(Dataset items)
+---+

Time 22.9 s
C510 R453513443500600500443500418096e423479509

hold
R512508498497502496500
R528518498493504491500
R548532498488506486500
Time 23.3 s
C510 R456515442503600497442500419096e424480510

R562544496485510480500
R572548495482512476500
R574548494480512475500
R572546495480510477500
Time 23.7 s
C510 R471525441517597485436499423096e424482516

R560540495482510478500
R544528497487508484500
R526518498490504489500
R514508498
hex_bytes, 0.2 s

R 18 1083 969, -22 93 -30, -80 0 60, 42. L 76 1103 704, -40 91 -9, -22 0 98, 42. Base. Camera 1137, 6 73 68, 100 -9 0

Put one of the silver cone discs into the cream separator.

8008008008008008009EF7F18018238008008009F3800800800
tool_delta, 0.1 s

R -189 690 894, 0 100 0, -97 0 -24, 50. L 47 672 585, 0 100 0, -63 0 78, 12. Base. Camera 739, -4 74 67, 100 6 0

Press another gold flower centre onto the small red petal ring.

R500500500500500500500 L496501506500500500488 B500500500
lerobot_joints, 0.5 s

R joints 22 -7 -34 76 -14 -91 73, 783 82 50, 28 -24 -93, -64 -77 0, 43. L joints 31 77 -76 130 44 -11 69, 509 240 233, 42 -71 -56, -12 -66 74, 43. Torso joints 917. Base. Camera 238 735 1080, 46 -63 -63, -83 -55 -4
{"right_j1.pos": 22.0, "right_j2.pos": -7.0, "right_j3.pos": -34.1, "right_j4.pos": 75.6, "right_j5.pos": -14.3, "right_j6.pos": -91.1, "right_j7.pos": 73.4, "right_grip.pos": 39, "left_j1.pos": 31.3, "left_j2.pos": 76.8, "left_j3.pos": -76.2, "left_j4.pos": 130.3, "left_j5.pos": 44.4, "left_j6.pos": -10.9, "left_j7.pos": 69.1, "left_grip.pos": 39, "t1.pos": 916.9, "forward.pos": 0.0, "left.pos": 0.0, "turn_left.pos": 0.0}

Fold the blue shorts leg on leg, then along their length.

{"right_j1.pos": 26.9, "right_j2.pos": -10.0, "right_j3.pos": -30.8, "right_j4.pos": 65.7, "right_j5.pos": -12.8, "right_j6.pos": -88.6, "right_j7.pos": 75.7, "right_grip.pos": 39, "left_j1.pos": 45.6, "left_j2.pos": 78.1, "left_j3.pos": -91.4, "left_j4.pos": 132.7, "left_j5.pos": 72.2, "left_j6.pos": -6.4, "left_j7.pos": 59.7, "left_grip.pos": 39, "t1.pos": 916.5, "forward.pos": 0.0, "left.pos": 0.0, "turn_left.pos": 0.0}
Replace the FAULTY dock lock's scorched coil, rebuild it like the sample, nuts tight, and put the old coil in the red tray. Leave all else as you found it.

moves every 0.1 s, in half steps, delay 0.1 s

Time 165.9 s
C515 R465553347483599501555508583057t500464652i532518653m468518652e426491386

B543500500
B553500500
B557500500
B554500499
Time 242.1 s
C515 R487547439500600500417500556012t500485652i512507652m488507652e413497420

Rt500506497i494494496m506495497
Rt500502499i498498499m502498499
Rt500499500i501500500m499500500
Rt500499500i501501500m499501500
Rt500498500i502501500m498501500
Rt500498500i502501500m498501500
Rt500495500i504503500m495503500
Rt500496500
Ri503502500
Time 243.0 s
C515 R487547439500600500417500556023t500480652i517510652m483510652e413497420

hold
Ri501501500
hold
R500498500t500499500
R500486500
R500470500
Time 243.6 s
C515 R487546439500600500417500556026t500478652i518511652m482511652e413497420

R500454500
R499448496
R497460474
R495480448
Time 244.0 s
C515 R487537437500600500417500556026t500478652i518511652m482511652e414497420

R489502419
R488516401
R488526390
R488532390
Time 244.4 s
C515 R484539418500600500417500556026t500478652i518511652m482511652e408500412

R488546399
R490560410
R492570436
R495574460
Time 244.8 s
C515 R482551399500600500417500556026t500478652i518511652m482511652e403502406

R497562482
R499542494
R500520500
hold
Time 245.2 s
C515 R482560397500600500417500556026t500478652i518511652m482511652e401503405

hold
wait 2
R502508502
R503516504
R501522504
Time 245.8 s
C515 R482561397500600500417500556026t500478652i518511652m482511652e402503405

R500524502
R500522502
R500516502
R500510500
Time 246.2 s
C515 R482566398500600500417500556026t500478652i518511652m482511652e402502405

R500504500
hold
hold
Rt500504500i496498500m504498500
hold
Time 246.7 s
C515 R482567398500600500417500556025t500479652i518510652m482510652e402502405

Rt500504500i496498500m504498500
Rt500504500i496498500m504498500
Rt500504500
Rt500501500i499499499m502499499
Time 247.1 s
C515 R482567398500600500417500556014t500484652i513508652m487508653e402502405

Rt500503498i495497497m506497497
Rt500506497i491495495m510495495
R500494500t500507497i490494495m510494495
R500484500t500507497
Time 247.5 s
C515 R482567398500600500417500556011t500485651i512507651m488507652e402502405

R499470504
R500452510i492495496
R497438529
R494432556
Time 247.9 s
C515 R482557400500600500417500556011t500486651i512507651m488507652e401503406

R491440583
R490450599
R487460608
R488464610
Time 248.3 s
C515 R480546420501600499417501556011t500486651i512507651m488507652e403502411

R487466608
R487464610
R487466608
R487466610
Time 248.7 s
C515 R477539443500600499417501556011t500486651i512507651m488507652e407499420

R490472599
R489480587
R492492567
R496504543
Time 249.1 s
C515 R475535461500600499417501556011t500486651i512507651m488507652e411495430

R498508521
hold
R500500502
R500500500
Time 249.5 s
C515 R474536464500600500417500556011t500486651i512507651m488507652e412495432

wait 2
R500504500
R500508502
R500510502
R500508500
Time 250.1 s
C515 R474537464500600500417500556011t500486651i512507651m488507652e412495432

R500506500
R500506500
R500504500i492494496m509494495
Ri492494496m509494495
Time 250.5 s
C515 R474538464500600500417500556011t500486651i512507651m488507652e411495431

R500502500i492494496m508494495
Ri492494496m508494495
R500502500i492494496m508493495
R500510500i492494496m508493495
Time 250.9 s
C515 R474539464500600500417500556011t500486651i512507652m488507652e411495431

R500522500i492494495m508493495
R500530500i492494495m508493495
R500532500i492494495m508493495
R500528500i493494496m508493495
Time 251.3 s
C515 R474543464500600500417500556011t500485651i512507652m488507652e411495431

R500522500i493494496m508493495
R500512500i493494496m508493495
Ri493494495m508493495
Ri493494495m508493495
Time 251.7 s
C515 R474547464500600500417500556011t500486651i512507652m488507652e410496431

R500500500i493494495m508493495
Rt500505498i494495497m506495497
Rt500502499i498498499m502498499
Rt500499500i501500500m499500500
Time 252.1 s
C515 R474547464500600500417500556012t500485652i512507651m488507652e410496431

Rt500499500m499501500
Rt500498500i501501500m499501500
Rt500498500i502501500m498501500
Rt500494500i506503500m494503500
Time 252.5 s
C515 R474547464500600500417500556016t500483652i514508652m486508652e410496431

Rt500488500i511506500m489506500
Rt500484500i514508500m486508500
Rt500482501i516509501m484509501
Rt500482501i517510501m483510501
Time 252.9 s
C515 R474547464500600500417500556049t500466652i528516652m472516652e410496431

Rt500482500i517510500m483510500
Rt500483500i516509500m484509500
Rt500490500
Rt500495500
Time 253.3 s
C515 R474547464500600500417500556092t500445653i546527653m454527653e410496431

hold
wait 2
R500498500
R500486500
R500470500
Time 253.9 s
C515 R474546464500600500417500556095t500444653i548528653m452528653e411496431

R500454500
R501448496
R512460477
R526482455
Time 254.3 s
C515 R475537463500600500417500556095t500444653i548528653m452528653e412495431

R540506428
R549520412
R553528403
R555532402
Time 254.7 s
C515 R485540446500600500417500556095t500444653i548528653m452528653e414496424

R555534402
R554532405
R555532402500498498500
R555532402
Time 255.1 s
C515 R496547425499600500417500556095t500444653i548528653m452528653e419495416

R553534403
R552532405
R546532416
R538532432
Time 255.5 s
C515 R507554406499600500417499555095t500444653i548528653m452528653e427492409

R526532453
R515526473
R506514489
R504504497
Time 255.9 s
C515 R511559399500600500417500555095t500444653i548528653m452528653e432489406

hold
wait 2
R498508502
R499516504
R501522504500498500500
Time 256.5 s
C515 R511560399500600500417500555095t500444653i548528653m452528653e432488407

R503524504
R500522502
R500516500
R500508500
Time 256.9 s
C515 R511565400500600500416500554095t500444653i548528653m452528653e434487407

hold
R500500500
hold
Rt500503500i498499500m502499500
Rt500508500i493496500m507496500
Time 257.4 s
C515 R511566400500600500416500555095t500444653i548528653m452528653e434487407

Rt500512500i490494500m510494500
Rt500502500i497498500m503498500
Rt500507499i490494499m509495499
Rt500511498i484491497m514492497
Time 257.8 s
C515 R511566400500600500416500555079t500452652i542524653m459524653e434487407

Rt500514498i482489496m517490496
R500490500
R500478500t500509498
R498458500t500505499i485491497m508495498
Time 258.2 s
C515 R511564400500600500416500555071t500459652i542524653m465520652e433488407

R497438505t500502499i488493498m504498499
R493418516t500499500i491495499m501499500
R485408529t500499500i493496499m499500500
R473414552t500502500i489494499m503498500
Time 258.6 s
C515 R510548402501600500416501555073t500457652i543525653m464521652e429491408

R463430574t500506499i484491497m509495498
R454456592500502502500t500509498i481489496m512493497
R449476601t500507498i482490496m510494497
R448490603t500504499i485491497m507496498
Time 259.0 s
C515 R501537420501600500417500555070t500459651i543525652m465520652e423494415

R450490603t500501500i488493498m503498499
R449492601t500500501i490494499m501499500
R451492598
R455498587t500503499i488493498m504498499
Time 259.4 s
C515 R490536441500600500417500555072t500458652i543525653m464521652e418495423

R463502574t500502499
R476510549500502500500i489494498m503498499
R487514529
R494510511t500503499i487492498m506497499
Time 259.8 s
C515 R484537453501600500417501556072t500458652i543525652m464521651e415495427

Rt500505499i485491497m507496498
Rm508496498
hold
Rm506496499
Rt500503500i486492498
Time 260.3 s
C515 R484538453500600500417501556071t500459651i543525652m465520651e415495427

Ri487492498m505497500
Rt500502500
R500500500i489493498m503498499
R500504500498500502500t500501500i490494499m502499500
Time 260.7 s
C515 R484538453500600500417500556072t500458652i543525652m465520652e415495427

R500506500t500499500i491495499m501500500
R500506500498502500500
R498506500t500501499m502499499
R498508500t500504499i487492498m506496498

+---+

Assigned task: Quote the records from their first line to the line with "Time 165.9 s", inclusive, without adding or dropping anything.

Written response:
Time 22.9 s
C510 R453513443500600500443500418096e423479509

hold
R512508498497502496500
R528518498493504491500
R548532498488506486500
Time 23.3 s
C510 R456515442503600497442500419096e424480510

R562544496485510480500
R572548495482512476500
R574548494480512475500
R572546495480510477500
Time 23.7 s
C510 R471525441517597485436499423096e424482516

R560540495482510478500
R544528497487508484500
R526518498490504489500
R514508498
hex_bytes, 0.2 s

R 18 1083 969, -22 93 -30, -80 0 60, 42. L 76 1103 704, -40 91 -9, -22 0 98, 42. Base. Camera 1137, 6 73 68, 100 -9 0

Put one of the silver cone discs into the cream separator.

8008008008008008009EF7F18018238008008009F3800800800
tool_delta, 0.1 s

R -189 690 894, 0 100 0, -97 0 -24, 50. L 47 672 585, 0 100 0, -63 0 78, 12. Base. Camera 739, -4 74 67, 100 6 0

Press another gold flower centre onto the small red petal ring.

R500500500500500500500 L496501506500500500488 B500500500
lerobot_joints, 0.5 s

R joints 22 -7 -34 76 -14 -91 73, 783 82 50, 28 -24 -93, -64 -77 0, 43. L joints 31 77 -76 130 44 -11 69, 509 240 233, 42 -71 -56, -12 -66 74, 43. Torso joints 917. Base. Camera 238 735 1080, 46 -63 -63, -83 -55 -4
{"right_j1.pos": 22.0, "right_j2.pos": -7.0, "right_j3.pos": -34.1, "right_j4.pos": 75.6, "right_j5.pos": -14.3, "right_j6.pos": -91.1, "right_j7.pos": 73.4, "right_grip.pos": 39, "left_j1.pos": 31.3, "left_j2.pos": 76.8, "left_j3.pos": -76.2, "left_j4.pos": 130.3, "left_j5.pos": 44.4, "left_j6.pos": -10.9, "left_j7.pos": 69.1, "left_grip.pos": 39, "t1.pos": 916.9, "forward.pos": 0.0, "left.pos": 0.0, "turn_left.pos": 0.0}

Fold the blue shorts leg on leg, then along their length.

{"right_j1.pos": 26.9, "right_j2.pos": -10.0, "right_j3.pos": -30.8, "right_j4.pos": 65.7, "right_j5.pos": -12.8, "right_j6.pos": -88.6, "right_j7.pos": 75.7, "right_grip.pos": 39, "left_j1.pos": 45.6, "left_j2.pos": 78.1, "left_j3.pos": -91.4, "left_j4.pos": 132.7, "left_j5.pos": 72.2, "left_j6.pos": -6.4, "left_j7.pos": 59.7, "left_grip.pos": 39, "t1.pos": 916.5, "forward.pos": 0.0, "left.pos": 0.0, "turn_left.pos": 0.0}
Replace the FAULTY dock lock's scorched coil, rebuild it like the sample, nuts tight, and put the old coil in the red tray. Leave all else as you found it.

moves every 0.1 s, in half steps, delay 0.1 s

Time 165.9 s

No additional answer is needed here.